Rotation and Kinetic Modifications of the Tokamak Ideal-Wall Pressure Limit

The impact of toroidal rotation, energetic ions, and drift-kinetic effects on the tokamak ideal wall mode stability limit is considered theoretically and compared to experiment for the first time. It is shown that high toroidal rotation can be an important destabilizing mechanism primarily through the angular velocity shear; non-Maxwellian fast ions can also be destabilizing, and drift-kinetic damping can potentially offset these destabilization mechanisms. These results are obtained using the unique parameter regime accessible in the spherical torus NSTX of high toroidal rotation speed relative to the thermal and Alfvén speeds and high kinetic pressure relative to the magnetic pressure.

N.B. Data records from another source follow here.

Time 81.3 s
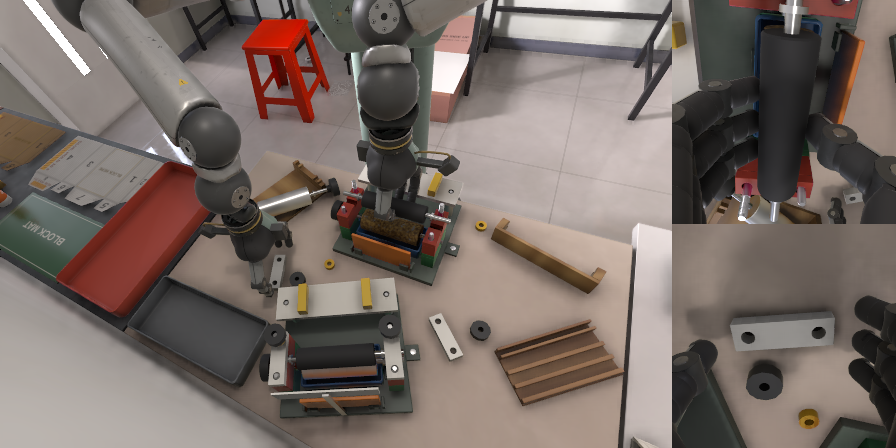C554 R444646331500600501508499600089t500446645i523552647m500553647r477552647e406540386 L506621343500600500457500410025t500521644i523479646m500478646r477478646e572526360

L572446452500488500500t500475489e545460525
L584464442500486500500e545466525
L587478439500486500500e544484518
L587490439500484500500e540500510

Inclusion of rotation and kinetic effects significantly improves agreement between measured and predicted ideal stability characteristics and may provide new insight into tearing mode triggering.

Figure 1

Radial profiles of (a) total, thermal, and fast-ion $\beta$, and (b) safety factor $q$ and normalized ${\mathrm{\Omega }}_{\varphi }$ and ${\omega }_E$ frequencies.

Figure 2

Time evolution of: (a) mode amplitude, (b) ${\beta }_N$ values, (c) mode frequency, and (d) plasma rotation frequency.

Figure 3

(a) mars-k $\gamma$ vs ${\beta }_N$, (b) experimental ${\beta }_N(\mathrm{t})$, and (c) comparison of measured and predicted effective $\gamma$.

Figure 4

(a) mars-k mode displacement, (b) equilibrium, and (c) fluctuating line-integrated SXR emission from simulation/fit (black lines) and measurement (squares), (d) measured and (e) simulated line-integrated SXR fluctuation signal versus ${\psi }_n^{0.5}$ and time spanning two mode oscillation periods.

Figure 5

Time evolution of: (a) mode frequency, and (b) ${\beta }_N$, radial profiles of: (c) $\beta$, (d) $q$ and normalized ${\mathrm{\Omega }}_{\varphi },{\omega }_E$.

Figure 6

(a) Fluid and kinetic IWM $\gamma$ vs ${\beta }_N$ and ${\mathrm{\Omega }}_{\varphi }$, and (b) predicted and measured mode frequency vs ${\beta }_N$.

Figure 7

Kinetic, $J_{\parallel }$, and rotation $\mathrm{Re}(\delta \widehat{W})$ terms normalized by the sum of positive-definite (i.e., stabilizing) fluid terms.